Senator McDowell raised the fact that we do not have a split and we should not do anything to encourage one. Everything we do should be aimed at pulling people together in the long term. I hope this is the case because, as Senator Phelan pointed out, this service is provided to all of Ireland.
The question of statutory compulsion was raised by Senators McDowell, Mansergh and Fitzgerald from various points of view. We must be clear that, if this is established either through the system being negotiated with the Minister of State or through my Bill, ultimately we cannot have a choice and credit unions must be part of it by ensuring and guaranteeing. It does not give offence to the freedom of association provision in the Constitution.
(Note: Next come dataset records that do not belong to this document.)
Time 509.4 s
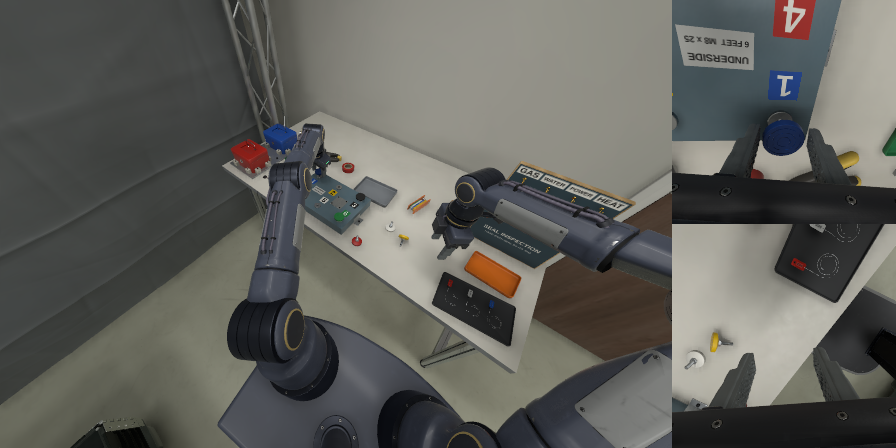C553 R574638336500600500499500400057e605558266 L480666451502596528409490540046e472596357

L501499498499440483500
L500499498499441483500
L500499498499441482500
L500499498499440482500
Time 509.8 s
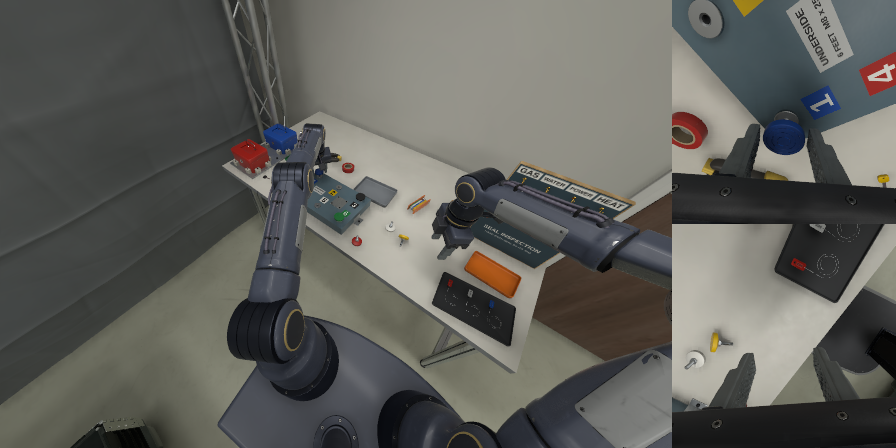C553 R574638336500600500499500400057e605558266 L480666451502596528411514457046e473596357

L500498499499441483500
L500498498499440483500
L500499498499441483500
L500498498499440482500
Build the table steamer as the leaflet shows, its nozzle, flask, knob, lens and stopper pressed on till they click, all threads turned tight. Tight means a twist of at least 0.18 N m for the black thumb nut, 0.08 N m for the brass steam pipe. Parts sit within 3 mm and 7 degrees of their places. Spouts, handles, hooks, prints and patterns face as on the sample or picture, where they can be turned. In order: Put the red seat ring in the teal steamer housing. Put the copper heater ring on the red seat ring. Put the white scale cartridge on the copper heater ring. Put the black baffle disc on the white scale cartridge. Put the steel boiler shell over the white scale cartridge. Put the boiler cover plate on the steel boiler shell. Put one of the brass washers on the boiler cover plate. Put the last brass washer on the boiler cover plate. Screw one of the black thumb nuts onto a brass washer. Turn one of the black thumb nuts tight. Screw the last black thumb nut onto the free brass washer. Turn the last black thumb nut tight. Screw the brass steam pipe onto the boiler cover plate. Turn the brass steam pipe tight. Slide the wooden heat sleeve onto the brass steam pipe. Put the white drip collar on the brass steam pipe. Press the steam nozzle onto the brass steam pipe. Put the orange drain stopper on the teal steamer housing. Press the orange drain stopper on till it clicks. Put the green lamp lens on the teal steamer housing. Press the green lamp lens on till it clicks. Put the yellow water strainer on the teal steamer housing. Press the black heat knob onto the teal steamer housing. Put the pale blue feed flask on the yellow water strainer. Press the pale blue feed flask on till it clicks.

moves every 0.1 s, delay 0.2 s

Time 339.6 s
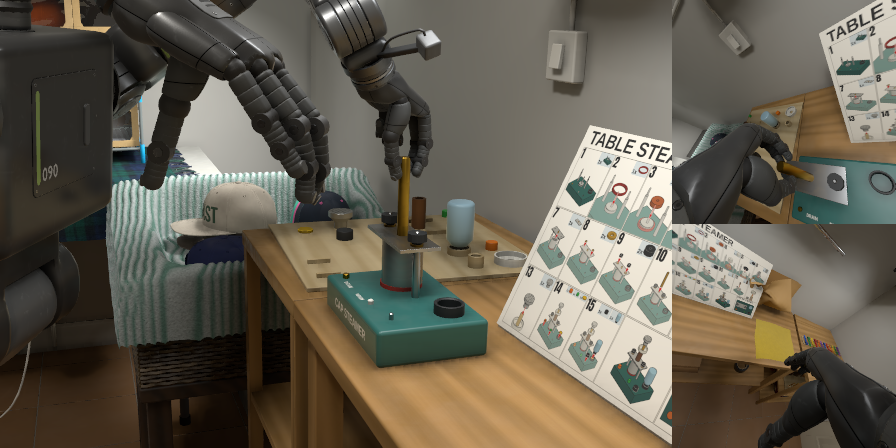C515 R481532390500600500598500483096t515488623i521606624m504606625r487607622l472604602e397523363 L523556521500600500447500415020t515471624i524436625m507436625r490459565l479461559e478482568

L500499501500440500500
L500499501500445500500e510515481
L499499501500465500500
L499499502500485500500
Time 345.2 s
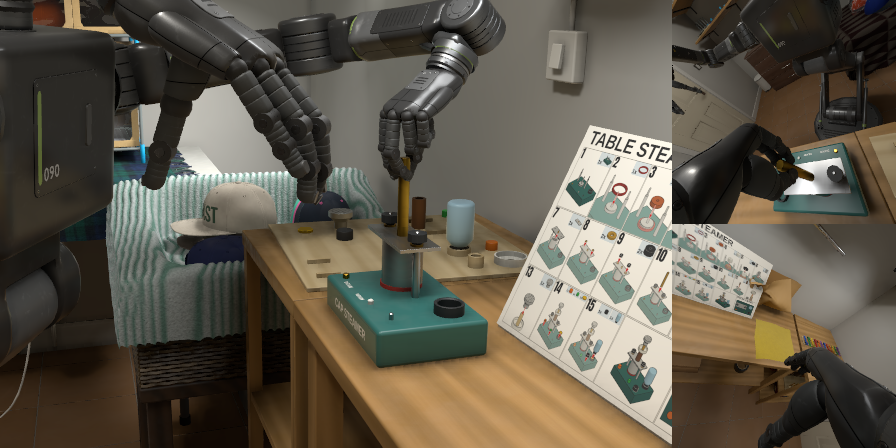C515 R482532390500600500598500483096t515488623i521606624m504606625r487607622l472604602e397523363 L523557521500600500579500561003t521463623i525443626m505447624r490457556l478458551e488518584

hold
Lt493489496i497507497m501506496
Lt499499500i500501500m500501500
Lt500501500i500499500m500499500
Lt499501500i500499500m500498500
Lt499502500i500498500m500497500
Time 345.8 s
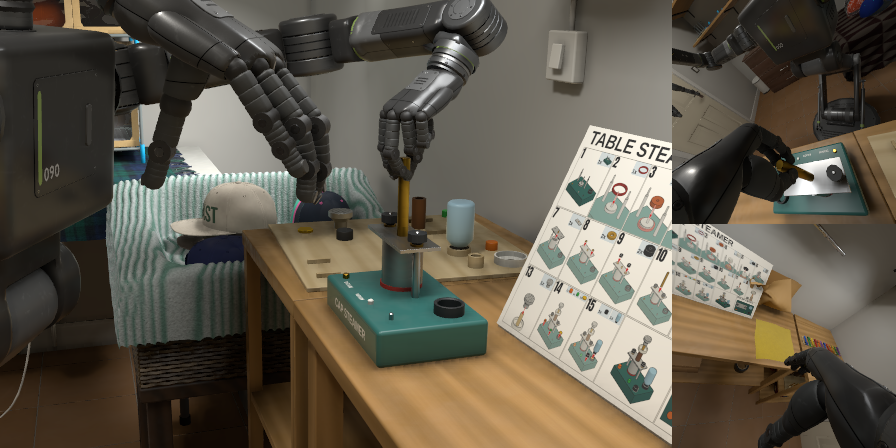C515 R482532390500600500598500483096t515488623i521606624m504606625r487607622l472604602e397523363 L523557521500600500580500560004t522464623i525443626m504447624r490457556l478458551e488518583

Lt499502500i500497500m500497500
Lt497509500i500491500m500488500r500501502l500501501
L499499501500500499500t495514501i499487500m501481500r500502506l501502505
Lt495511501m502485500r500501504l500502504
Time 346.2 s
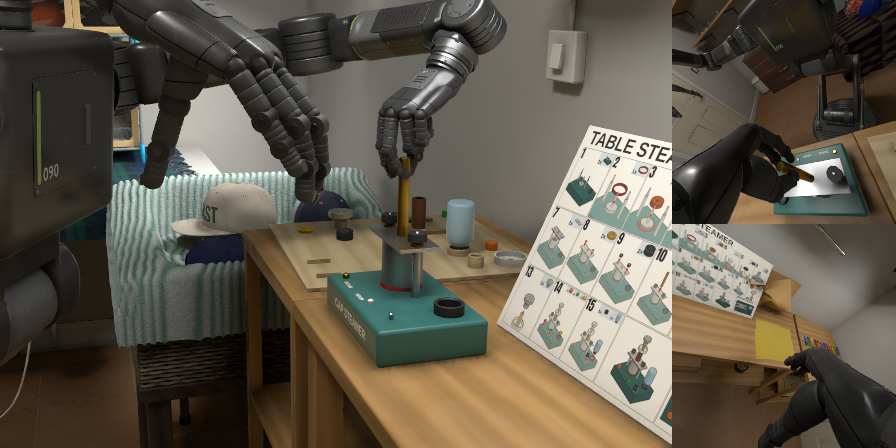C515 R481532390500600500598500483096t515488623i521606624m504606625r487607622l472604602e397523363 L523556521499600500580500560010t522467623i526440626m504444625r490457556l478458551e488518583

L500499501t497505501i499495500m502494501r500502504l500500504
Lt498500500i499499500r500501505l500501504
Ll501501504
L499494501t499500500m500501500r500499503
It is a different matter. It is protective in that if an entity is to be called a credit union it must be part of it.
In the letter I quoted which was sent from the credit union advisory committee to the Minister of State, the first point made was that a fund must be separate from individual credit unions and credit union associations to lessen the risk of funds being used for purposes not related to insolvency and financial default. Many speakers stated this, and it is important.
I agree with Senator White on the need to create an all-Ireland dimension. I also want to examine it in the context of a number of credit unions in the South and a significant number in the North not being affiliated. This would provide a great opportunity to create an all-Ireland dimension and ensure it through shadow legislation, agreement or financial instruments. It can be done and I was through it before.
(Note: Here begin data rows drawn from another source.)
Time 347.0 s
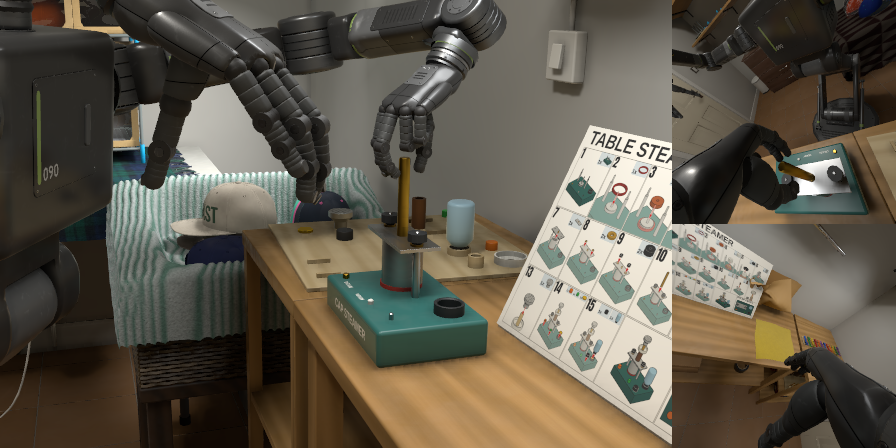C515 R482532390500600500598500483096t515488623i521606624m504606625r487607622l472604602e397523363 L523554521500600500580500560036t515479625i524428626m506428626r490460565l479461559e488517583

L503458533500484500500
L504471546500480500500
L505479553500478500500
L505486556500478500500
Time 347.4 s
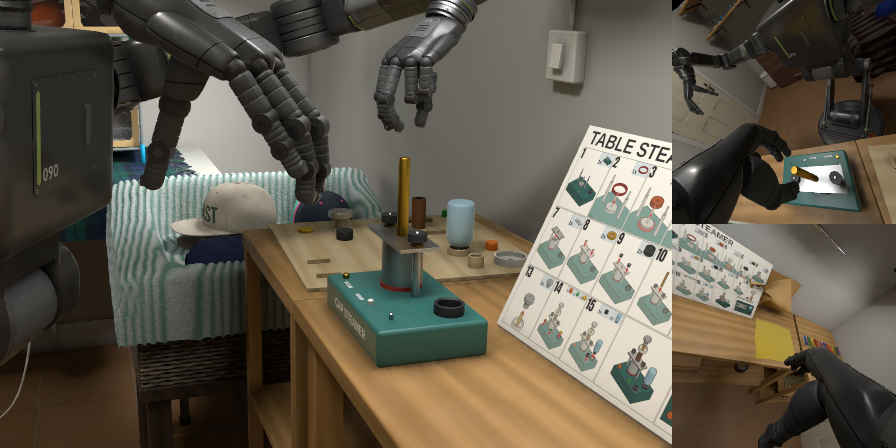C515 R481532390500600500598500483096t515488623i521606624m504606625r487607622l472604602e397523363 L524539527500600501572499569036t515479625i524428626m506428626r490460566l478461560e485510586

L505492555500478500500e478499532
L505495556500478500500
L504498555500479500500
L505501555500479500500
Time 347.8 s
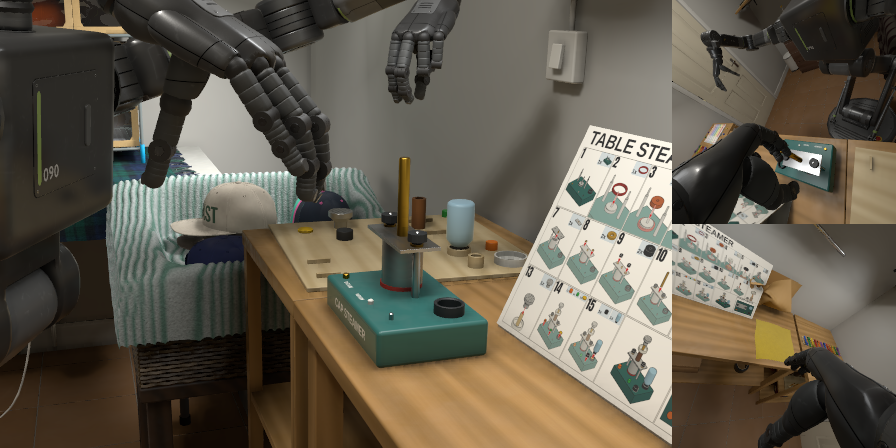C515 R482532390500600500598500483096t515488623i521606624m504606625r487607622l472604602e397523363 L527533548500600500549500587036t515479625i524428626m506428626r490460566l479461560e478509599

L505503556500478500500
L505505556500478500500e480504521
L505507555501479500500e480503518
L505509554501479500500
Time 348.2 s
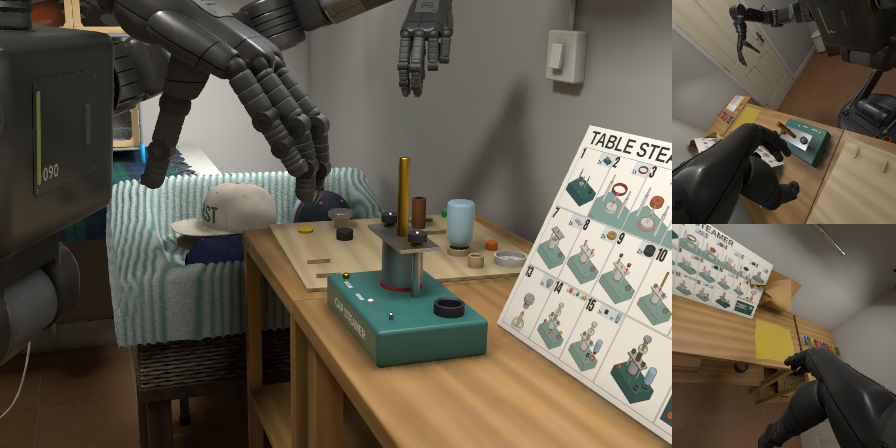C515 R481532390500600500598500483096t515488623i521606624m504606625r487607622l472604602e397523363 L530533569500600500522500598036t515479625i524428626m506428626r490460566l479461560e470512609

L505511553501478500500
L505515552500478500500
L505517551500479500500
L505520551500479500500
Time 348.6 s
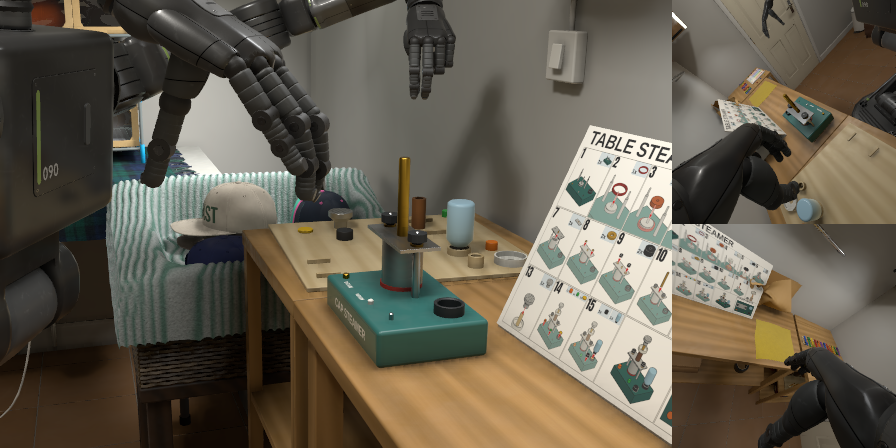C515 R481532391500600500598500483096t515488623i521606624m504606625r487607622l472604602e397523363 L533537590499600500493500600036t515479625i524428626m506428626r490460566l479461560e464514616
I cannot believe Senator Mansergh caught me out on section 12 and I concede completely on it. I conducted that business over the phone and got a drafter to examine it. He put in the traditional reference to TDs, Senators and local authorities. I asked him to remove that reference. He removed the reference to TDs and Senators but allowed in local politicians. I apologise to my colleagues on the other side of the House. It will be removed on Committee Stage and they will not see it again.
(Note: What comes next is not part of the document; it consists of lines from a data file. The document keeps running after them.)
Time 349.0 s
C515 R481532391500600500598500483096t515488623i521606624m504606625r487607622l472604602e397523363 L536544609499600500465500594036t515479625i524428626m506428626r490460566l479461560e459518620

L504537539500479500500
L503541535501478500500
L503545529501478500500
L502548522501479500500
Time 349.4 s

All other issues raised by Senator Mansergh are dealt with. Ring fencing, which was also raised by Senator McDowell, is part of the Bill. I accept the power to amend legislation should be clearer and must be dealt with on Committee Stage. Under the Bill, investment is with the approval of the regulatory authority and on the basis of what the regulator states, so this is not an issue. Taxation is not dealt with but it would be unusual to do so. Taxation is a legal instrument in itself and the Bill would be governed by the instruments of taxation and tax law. I dealt with the other issues.
Nobody mentioned the main issue, which is consumer protection. We all implied it. However, I wish to state that this is a consumer protection issue. I was pushed on this because, in a recent case, experts gave evidence to the High Court that the current scheme was deficient. This concerned me and I want legislation which will stand alone. The point of most significance and influence was made by the Minister of State when he stated that he put a time limit on this matter and will know something by 30 March. I did not know this when I drafted the Bill two months ago. It is significant. On that basis, I propose to withdraw the Bill and re-enter it at a later date if I do not see progress. I want to use this to put pressure on people to do what is required. At this time I would, with the leave of the House, propose that the legislation be withdrawn.